- Theatrical release poster
- Directed by: Mary Fishman
- Produced by: Mary Fishman
- Cinematography: Ines Sommer; Bill Glader;
- Edited by: Bernadine Colish
- Music by: Miriam Cutler
- Release date: 2012;

= Band of Sisters (film) =

Band of Sisters is a 2012 documentary by director Mary Fishman that tells the story of U.S. women religious from the Second Vatican Council to 2010. The documentary claims that, more than most other Catholic organizations, U.S. women religious followed the "spirit" and "letter" of the church council, heeding its call to renewal and involving themselves with systemic change inside and outside the convent.

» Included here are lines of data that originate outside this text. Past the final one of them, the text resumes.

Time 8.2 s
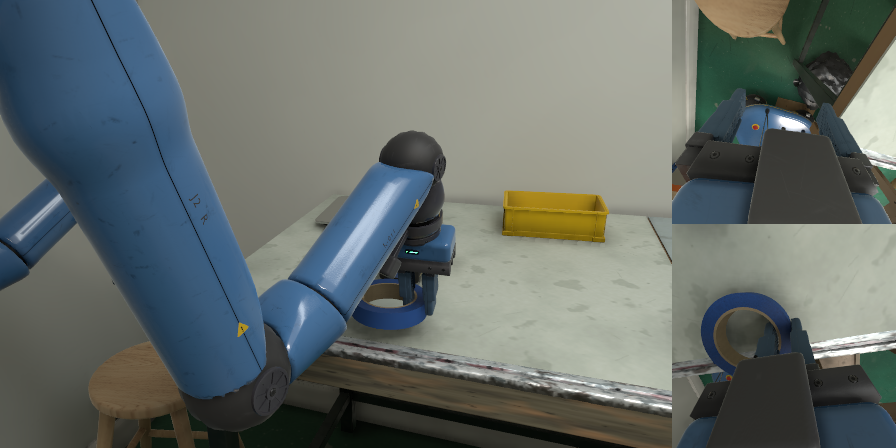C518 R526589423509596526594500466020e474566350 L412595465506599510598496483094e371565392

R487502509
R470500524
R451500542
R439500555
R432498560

Among the activities chronicled are the Santuario Sisterfarm (Boerne, Texas), Genesis Farm (Caldwell, New Jersey), CORE/El Centro in Milwaukee (Wisconsin), Mercy Housing, the Leadership Conference of Women Religious, and the Center for Earth Jurisprudence at Barry University. The film includes a discussion of the conflict between U.S. women religious and the Congregation for the Doctrine of the Faith over questions regarding the sisters' positions on women's ordination, obedience, and religious life in general.

==Reception==
The documentary has been welcomed by Heidi Schlumpf from the National Catholic Reporter, as "brilliant" and "inspirational." Other voices have lamented the absence of a number of the more controversial topics discussed by U.S. women religious, for example their more accepting views on homosexuality, same sex marriage, abortion, artificial insemination, in vitro fertilization, divorce, and birth control. The documentary was featured at the 2012 Saint Louis International Film Festival.